But reaching an agreement can be excruciating.

“Much of our lives seem to be in this sort of Rashomon situation; people see things in different ways and have different accounts of what’s happening,” said Beau Sievers, a social neuroscientist at Dartmouth College.

A few years ago, Sievers devised a study to improve understanding of how exactly a group of people achieves a consensus and how their individual brains change after such discussions. The results, recently published online but not yet peer-reviewed, showed that a robust conversation that results in consensus synchronizes the talkers’ brains — not only when thinking about the topic that was explicitly discussed, but related situations that were not.

The study also revealed at least one factor that makes it harder to reach accord: a group member whose strident opinions drown out everyone else.

“Conversation is our greatest tool to align minds,” said Thalia Wheatley, a social neuroscientist at Dartmouth College who advises Sievers. “We don’t think in a vacuum, but with other people.”

Sievers designed the experiment around watching movies because he wanted to create a realistic situation in which participants could show fast and meaningful changes in their opinions. But he said it was surprisingly difficult to find films with scenes that could be viewed in different ways.

Reasoning that smash hits typically did not offer much ambiguity, Sievers focused on films that critics loved but did not bring blockbuster audiences, including “The Master,” “Sexy Beast”, and “Birth,” a 2004 drama in which a mysterious young boy shows up at a woman’s engagement party.

None of the study’s volunteers had seen any of the films before. While lying in a brain scanner, they watched scenes from the various movies without sound, including one from “Birth” in which the boy collapses in a hallway after a tense conversation with the elegantly dressed woman and her fiancé.



After watching the clips, the volunteers answered survey questions about what they thought had happened in each scene. Then, in groups of three to six people, they sat around a table and discussed their interpretations, with the goal of reaching a consensus explanation.

All of the participants were students in the same master of business administration program, and many of them knew one another to varying degrees, which made for lively conversations reflecting real-world social dynamics, the researchers said.

After their chats, the students went back into the brain scanners and watched the clips again, as well as new scenes with some of the same characters. The additional “Birth” scene, for example, showed the woman tucking the little boy into bed and crying.

The study found that the group members’ brain activity became more aligned after their conversation. Intriguingly, their brains were synchronized while they watched the scenes they had discussed, as well as the novel ones.

Groups of volunteers came up with different interpretations of the same movie clip. Some groups, for example, thought the woman was the boy’s mother and had abandoned him, whereas others thought they were unrelated. Despite having watched the same clips, the brain patterns from one group to another were meaningfully different, but within each group, the activity was far more synchronized.

The results have been submitted for publication in a scientific journal and are under review.

The experiment also underscored a dynamic familiar to anyone who has been steamrollered in a work meeting: An individual’s behavior can drastically influence a group decision. Some of the volunteers tried to persuade their groupmates of a cinematic interpretation with bluster, by barking orders and talking over their peers. But others acted as mediators, reading the room and trying to find common ground.

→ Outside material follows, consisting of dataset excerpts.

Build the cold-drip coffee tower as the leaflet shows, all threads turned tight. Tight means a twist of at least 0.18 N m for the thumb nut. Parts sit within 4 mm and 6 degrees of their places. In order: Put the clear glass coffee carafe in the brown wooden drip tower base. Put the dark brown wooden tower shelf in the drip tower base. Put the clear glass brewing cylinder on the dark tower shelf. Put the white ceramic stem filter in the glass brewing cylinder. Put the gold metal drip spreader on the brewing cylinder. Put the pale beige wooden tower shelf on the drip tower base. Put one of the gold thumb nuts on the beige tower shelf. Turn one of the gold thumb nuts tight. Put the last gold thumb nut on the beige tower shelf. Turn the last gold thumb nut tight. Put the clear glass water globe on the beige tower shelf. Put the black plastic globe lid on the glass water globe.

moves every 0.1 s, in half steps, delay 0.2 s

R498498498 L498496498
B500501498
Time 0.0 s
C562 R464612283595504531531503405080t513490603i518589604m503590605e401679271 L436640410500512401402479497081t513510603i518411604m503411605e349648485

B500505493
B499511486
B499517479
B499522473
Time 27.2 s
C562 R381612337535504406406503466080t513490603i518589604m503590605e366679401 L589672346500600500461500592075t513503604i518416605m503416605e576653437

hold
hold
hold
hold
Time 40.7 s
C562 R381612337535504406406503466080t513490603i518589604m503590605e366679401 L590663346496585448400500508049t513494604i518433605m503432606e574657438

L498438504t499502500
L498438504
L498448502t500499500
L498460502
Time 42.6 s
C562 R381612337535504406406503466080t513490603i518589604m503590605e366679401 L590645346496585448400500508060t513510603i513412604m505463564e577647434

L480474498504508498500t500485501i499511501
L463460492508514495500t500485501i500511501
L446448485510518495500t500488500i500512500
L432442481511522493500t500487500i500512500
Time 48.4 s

The groups with blowhards were less neurally aligned than were those with mediators, the study found. Perhaps more surprising, the mediators drove consensus not by pushing their own interpretations but by encouraging others to take the stage and then adjusting their own beliefs — and brain patterns — to match the group.

Because the volunteers were eagerly trying to collaborate, the researchers said that the study’s results were most relevant to situations, like workplaces or jury rooms, in which people are working toward a common goal.

But what about more adversarial scenarios, in which people have a vested interest in a particular position? The study’s results might not hold for a person negotiating a raise or politicians arguing over the integrity of our elections. And for some situations, like creative brainstorming, groupthink may not be an ideal outcome.

“The topic of conversation in this study was probably pretty ‘safe,’ in that no personally or societally relevant beliefs were at stake,” said Suzanne Dikker, a cognitive neuroscientist and linguist at New York University, who was not involved in the study.

Future studies could zero in on brain activity during consensus-building conversations, she said. This would require a relatively new technique, known as hyperscanning.